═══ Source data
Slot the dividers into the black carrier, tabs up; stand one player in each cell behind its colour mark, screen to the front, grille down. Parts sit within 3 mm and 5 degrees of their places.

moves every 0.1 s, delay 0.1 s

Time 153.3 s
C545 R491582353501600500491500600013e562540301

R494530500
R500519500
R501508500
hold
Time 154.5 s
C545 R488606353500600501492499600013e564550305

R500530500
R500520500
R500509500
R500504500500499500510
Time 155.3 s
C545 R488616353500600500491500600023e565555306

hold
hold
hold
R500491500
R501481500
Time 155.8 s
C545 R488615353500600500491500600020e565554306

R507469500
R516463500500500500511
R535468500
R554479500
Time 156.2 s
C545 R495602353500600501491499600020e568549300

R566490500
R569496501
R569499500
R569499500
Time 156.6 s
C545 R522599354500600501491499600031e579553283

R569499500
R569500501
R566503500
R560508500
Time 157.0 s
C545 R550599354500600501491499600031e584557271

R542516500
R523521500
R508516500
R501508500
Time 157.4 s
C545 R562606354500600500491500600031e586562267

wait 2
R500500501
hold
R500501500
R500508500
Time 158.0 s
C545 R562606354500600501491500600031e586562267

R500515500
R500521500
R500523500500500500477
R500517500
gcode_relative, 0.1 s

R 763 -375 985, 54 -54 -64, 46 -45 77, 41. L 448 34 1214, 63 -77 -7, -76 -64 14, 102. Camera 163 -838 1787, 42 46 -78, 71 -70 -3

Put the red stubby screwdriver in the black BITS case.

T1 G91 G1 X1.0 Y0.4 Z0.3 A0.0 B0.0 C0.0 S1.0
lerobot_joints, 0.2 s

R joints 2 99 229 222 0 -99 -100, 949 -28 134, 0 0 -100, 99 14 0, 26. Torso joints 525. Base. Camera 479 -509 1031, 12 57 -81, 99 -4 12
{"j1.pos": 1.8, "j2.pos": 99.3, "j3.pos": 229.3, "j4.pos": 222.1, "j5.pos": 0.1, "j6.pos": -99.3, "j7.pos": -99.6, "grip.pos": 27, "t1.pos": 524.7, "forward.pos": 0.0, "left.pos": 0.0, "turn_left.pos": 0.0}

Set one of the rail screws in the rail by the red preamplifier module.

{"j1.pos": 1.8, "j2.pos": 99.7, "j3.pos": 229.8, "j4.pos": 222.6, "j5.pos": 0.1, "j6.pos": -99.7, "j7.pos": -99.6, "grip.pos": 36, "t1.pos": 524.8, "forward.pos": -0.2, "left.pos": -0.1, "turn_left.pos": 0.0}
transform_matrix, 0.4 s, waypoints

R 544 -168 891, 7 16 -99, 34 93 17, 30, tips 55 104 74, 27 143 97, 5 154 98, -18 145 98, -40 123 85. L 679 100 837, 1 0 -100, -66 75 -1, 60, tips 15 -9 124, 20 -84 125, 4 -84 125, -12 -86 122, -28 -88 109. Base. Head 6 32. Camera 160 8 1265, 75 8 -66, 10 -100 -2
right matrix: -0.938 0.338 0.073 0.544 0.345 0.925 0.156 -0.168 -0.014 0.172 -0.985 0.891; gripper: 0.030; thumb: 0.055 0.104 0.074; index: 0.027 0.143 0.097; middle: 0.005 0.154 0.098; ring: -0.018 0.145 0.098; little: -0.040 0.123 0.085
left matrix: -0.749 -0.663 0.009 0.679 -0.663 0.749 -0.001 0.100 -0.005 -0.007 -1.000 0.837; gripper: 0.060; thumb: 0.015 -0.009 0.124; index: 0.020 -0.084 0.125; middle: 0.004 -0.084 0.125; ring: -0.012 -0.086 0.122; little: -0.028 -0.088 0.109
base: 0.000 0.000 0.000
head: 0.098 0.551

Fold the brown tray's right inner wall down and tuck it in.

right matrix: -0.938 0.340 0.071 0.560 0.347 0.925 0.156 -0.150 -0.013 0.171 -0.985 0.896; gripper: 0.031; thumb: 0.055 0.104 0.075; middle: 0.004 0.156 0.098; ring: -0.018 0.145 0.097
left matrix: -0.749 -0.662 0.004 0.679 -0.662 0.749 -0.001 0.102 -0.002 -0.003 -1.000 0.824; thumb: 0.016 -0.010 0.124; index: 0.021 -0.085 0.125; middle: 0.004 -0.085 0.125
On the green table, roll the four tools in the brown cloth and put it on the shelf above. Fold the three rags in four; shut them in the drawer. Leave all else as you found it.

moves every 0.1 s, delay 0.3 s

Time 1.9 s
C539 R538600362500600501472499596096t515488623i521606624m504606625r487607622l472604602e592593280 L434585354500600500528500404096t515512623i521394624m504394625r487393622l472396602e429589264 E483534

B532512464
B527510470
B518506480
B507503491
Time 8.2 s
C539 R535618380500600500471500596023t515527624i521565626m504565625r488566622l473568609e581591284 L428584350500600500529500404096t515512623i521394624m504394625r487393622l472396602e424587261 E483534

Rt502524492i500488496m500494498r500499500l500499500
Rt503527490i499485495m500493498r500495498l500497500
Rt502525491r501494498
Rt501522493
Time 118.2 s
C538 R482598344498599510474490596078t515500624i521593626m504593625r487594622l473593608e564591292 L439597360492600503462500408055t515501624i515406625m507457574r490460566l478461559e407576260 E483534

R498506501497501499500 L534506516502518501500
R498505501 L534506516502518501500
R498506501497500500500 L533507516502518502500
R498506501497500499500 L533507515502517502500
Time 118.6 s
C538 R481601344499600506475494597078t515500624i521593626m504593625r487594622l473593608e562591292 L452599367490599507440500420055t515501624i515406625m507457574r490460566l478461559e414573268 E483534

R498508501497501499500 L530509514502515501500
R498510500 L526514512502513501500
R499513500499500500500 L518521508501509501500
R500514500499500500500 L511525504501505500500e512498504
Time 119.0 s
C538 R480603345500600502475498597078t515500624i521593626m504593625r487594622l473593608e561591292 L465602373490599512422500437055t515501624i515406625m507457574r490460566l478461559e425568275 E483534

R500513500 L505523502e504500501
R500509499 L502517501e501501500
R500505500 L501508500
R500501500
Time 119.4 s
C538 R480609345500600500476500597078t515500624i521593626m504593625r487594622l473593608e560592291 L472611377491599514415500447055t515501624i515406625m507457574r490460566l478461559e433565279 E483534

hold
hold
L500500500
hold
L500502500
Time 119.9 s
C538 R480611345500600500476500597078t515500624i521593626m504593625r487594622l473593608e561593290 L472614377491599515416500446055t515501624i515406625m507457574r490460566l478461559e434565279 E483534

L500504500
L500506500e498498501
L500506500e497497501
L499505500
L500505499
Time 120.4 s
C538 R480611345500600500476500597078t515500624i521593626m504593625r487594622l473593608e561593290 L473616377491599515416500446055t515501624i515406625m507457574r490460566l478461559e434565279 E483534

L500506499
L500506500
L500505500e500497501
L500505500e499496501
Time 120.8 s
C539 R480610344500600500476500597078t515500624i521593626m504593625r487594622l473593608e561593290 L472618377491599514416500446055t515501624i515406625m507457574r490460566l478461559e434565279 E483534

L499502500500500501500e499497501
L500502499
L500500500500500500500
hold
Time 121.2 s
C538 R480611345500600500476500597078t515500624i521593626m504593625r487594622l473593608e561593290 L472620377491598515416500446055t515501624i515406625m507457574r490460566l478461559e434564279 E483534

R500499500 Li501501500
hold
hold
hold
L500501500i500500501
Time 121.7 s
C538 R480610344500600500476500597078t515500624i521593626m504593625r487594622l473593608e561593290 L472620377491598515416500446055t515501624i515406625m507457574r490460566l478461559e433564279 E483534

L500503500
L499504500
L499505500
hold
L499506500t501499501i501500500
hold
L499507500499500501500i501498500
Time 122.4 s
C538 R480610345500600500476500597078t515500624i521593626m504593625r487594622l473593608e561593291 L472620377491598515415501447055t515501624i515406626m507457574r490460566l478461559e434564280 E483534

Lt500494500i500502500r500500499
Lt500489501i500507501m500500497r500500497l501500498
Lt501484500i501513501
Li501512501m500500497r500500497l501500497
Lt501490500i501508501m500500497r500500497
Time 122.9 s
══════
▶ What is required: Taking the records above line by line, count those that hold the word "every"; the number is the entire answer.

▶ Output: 2